Trading in the Solidus Shares will remain halted pending the satisfaction of all applicable requirements of Policy 5.2 of the TSX-V. There can be no assurance that trading of Solidus Shares will resume prior to the completion of the Transaction. Further details concerning the Transaction (including additional financial information) and other matters will be announced if and when a definitive agreement is reached.
Information Concerning Valhalla
Valhalla is a private exploration company incorporated under the laws of the State of Alaska, U.S.A. and based in Fairbanks, Alaska. Valhalla currently holds exploration projects concentrated in the Ambler Mining District of Alaska in the Brooks Range of NW Alaska, including the Sun and Smucker VMS Projects.
The Ambler District has had periodic exploration from the late 1890s through the 20th century by many companies over time. In 1962, Bear Creek Mining Company, the exploration arm of Kennecott Copper Corporation (now part of Rio Tinto), initiated regional reconnaissance work throughout the entire Ambler District, including geologic mapping, stream-sediment sampling, and detailed follow-up work that included induced polarization-resistivity (IP) geophysics and drilling. Due to the success of finding massive sulfide deposits using this methodology, a staking rush in the district ensued, with companies such as Anaconda Mining Company ("Anaconda"), Bear Creek, Kennecott, Sunshine Mining Company, and Noranda, among others, acquiring parcels of ground in the Ambler District from the 1960s through the late 1970s.
Sun Project
The Picnic Creek massive sulfide prospect, located near the Sun deposit and presently part of the Sun project, was discovered in 1966 by Bear Creek through stream sediment, soil sampling and geologic mapping. Bear Creek subsequently drilled five holes at Picnic Creek. In 1974, during the staking rush in the Ambler district, Sunshine Mining Company staked what is now the Sun deposit following a regional stream-sediment sampling program. Sunshine Mining Company conducted geochemical sampling, geologic mapping, and IP surveying, in addition to drilling nine core holes on ~150-meter spacing in 1974.

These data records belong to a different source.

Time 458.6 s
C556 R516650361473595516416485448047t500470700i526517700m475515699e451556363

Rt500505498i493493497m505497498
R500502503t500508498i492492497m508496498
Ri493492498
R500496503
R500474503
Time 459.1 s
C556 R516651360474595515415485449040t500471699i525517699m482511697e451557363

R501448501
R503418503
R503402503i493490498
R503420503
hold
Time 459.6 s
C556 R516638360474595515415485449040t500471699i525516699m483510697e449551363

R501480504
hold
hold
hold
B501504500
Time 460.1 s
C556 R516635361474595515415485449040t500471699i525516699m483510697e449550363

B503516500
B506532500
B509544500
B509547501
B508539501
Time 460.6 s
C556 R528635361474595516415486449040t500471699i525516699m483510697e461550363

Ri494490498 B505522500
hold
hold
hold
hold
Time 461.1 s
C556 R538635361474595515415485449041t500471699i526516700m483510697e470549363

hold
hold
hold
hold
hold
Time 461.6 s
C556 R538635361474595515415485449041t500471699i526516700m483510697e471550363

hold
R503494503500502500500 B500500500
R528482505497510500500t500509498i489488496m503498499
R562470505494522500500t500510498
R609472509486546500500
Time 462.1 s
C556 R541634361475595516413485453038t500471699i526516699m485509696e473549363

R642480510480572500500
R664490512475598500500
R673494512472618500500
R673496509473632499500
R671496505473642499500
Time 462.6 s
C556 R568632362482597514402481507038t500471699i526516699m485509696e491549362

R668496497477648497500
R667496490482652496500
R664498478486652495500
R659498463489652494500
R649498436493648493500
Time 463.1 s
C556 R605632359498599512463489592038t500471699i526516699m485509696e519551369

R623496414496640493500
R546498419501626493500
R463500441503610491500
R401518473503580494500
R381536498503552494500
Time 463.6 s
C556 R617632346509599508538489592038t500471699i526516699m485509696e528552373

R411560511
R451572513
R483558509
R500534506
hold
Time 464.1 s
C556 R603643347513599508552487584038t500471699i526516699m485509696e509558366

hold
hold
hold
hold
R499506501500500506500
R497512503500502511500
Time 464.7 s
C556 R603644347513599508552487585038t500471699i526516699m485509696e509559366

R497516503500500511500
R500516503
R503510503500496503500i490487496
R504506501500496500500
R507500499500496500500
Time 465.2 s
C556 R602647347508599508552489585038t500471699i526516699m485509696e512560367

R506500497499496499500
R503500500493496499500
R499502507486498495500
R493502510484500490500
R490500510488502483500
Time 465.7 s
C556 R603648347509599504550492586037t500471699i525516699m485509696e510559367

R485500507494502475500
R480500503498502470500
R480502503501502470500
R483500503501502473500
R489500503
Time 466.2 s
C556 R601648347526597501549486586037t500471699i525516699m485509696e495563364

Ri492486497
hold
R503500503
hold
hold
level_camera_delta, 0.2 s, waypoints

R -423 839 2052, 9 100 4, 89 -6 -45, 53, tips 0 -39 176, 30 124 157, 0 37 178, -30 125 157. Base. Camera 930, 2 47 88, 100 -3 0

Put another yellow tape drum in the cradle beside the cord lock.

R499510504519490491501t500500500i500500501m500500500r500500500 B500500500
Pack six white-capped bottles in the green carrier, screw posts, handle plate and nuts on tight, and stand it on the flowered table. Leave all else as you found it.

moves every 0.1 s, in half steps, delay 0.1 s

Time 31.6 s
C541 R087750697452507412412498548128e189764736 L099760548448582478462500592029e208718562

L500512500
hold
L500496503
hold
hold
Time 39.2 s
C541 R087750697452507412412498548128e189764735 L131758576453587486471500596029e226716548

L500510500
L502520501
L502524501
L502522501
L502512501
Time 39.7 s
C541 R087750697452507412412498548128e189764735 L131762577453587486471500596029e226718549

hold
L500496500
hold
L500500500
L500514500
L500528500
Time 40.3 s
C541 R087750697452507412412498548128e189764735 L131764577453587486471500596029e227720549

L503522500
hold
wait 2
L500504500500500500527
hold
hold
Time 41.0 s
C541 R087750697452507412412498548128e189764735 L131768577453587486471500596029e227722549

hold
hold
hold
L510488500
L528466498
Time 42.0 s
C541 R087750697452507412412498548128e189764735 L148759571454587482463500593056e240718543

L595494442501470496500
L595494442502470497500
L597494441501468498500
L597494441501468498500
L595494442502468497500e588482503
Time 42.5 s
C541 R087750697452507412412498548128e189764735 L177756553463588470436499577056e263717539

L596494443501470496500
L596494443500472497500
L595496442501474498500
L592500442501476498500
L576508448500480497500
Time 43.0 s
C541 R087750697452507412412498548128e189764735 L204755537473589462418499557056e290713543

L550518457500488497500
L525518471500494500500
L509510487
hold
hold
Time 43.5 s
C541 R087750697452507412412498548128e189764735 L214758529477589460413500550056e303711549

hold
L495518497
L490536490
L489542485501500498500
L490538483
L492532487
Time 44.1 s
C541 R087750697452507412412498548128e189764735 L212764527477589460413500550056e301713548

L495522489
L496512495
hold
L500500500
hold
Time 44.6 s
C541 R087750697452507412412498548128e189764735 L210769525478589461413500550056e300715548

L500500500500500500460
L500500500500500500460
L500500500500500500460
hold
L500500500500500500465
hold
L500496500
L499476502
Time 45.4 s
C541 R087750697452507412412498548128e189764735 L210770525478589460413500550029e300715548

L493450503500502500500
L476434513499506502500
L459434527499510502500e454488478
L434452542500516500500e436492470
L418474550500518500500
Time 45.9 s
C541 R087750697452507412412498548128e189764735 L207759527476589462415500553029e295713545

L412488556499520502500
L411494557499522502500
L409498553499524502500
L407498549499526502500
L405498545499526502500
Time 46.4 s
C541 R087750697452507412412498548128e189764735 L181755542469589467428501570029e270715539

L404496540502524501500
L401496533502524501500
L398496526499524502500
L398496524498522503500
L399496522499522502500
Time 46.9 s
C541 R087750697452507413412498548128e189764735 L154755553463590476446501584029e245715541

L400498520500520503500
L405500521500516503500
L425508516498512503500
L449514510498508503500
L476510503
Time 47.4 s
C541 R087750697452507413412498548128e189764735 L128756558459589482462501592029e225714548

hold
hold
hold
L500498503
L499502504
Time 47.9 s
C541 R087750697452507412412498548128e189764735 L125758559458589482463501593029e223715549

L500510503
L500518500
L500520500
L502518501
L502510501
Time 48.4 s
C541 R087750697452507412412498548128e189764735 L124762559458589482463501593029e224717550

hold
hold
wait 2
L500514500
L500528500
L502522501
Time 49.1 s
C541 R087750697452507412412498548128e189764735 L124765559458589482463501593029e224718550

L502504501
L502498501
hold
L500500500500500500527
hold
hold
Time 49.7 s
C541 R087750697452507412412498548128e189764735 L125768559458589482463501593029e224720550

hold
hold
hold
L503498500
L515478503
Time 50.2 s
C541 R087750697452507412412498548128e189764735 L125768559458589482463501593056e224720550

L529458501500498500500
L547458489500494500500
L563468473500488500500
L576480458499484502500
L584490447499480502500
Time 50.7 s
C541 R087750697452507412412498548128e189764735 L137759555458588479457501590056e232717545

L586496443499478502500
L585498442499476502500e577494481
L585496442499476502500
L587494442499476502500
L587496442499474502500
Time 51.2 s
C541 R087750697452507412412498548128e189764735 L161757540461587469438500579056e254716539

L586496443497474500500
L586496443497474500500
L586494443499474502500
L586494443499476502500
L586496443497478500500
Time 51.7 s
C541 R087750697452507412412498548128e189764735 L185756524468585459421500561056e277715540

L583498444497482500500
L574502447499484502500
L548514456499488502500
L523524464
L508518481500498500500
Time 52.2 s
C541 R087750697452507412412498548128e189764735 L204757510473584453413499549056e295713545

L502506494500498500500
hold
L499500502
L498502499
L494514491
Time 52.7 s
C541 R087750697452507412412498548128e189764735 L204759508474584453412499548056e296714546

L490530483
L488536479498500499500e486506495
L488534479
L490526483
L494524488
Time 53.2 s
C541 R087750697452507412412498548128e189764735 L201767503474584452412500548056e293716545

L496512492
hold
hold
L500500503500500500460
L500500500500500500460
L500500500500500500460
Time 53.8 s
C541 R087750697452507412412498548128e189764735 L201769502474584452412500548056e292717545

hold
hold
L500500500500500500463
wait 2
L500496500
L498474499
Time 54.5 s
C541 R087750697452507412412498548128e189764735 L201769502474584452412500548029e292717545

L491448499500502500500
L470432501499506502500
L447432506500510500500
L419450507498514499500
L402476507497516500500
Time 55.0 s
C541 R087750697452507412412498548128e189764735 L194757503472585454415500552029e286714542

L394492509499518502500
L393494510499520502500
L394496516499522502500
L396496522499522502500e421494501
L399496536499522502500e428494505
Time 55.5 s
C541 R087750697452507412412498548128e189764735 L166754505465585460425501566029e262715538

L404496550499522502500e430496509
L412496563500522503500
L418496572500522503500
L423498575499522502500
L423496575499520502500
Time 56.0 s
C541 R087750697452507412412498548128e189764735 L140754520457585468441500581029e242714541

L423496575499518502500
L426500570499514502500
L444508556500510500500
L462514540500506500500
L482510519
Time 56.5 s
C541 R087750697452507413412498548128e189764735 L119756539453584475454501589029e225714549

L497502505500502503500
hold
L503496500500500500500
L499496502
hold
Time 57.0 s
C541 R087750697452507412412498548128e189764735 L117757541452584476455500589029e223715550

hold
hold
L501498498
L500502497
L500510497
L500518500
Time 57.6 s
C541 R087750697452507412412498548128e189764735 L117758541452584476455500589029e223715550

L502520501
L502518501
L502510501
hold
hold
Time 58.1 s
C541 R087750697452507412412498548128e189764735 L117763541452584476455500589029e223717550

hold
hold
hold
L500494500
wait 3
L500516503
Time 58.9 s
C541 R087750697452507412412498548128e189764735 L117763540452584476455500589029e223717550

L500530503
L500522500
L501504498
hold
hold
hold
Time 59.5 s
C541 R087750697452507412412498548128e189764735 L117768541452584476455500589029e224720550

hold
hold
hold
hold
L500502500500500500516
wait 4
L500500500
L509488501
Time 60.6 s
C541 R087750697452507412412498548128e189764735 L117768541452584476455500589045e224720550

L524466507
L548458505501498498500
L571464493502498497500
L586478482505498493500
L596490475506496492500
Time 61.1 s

Between 1974 and 1986, extensive exploration was conducted in the area that now encompasses the Valhalla Sun claim block, with a total of 49 drill holes drilled at the Sun deposit, Picnic Creek, and Hot claims by Noranda, Anaconda, Houston Oil and Minerals, Sunshine Mining and Cominco. Interest in the district waned and the claims were eventually relinquished by Cominco. Renewed activity began when Andover Resources acquired 25 claims over the main Sun deposit in 2007 and staked 205 additional claims in 2011 to cover the historical Picnic Creek and Hot claim areas. Between 2011 and 2014, Andover drilled 47 drill holes and completed a resource estimate in accordance with National Instrument 43-101 Standards of Disclosure for Mineral Projects ("NI 43-101") guidelines of the Sun and nearby SW Sun deposits, which was reported publicly in a 2013 technical report. In late 2017, the Sun project claims lapsed. Shortly thereafter, Valhalla Mining Inc. re-staked the Sun project and then transferred the claims to Valhalla Metals Inc. in 2018.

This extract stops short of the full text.